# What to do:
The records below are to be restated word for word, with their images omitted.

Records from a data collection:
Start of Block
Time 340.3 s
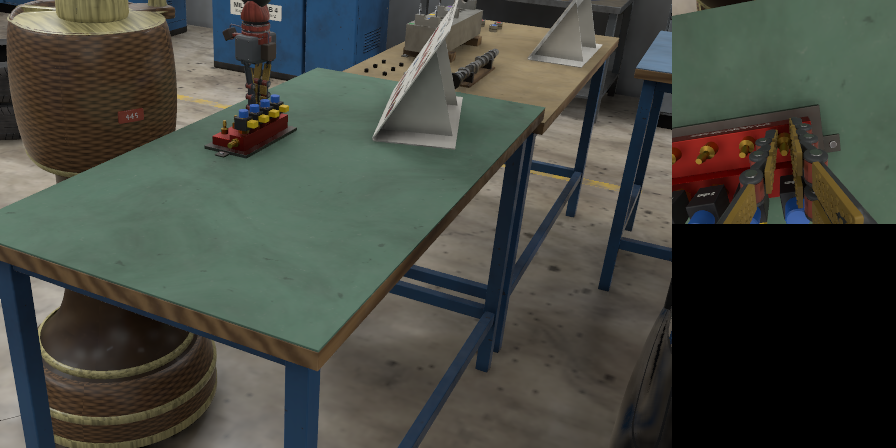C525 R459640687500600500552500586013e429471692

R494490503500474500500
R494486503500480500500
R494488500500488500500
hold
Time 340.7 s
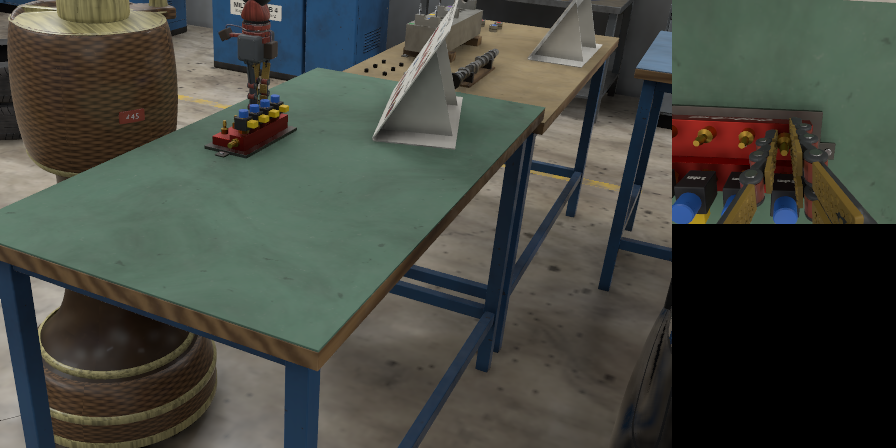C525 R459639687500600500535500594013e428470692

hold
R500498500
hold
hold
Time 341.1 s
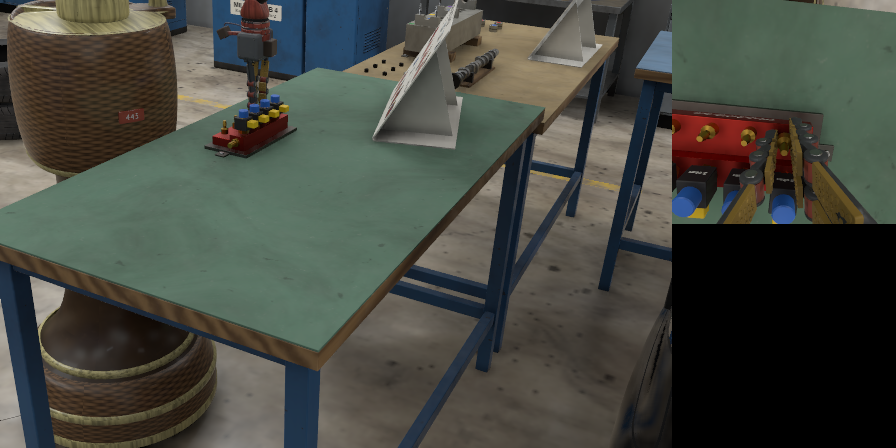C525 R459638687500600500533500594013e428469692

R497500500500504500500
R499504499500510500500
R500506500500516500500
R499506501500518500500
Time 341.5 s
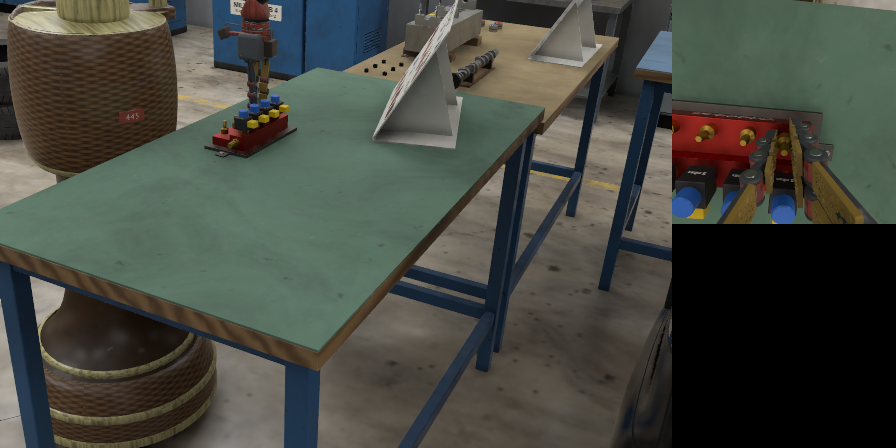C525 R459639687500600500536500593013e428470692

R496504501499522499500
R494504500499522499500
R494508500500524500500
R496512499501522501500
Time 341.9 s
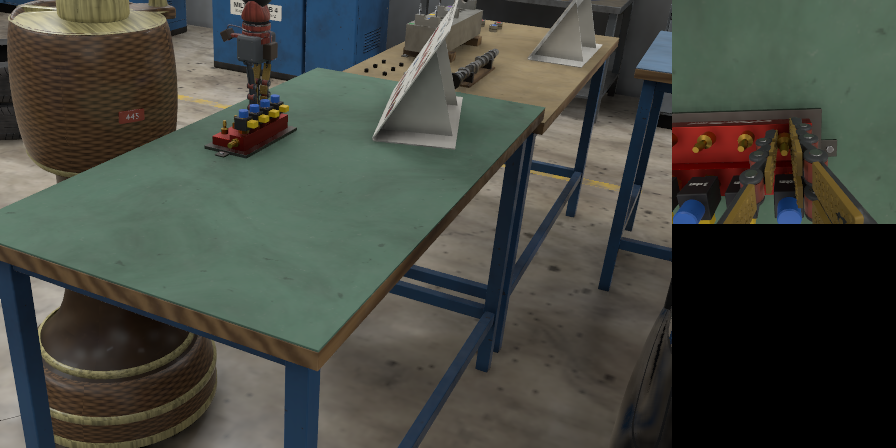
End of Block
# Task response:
Time 340.3 s
C525 R459640687500600500552500586013e429471692

R494490503500474500500
R494486503500480500500
R494488500500488500500
hold
Time 340.7 s
C525 R459639687500600500535500594013e428470692

hold
R500498500
hold
hold
Time 341.1 s
C525 R459638687500600500533500594013e428469692

R497500500500504500500
R499504499500510500500
R500506500500516500500
R499506501500518500500
Time 341.5 s
C525 R459639687500600500536500593013e428470692

R496504501499522499500
R494504500499522499500
R494508500500524500500
R496512499501522501500
Time 341.9 s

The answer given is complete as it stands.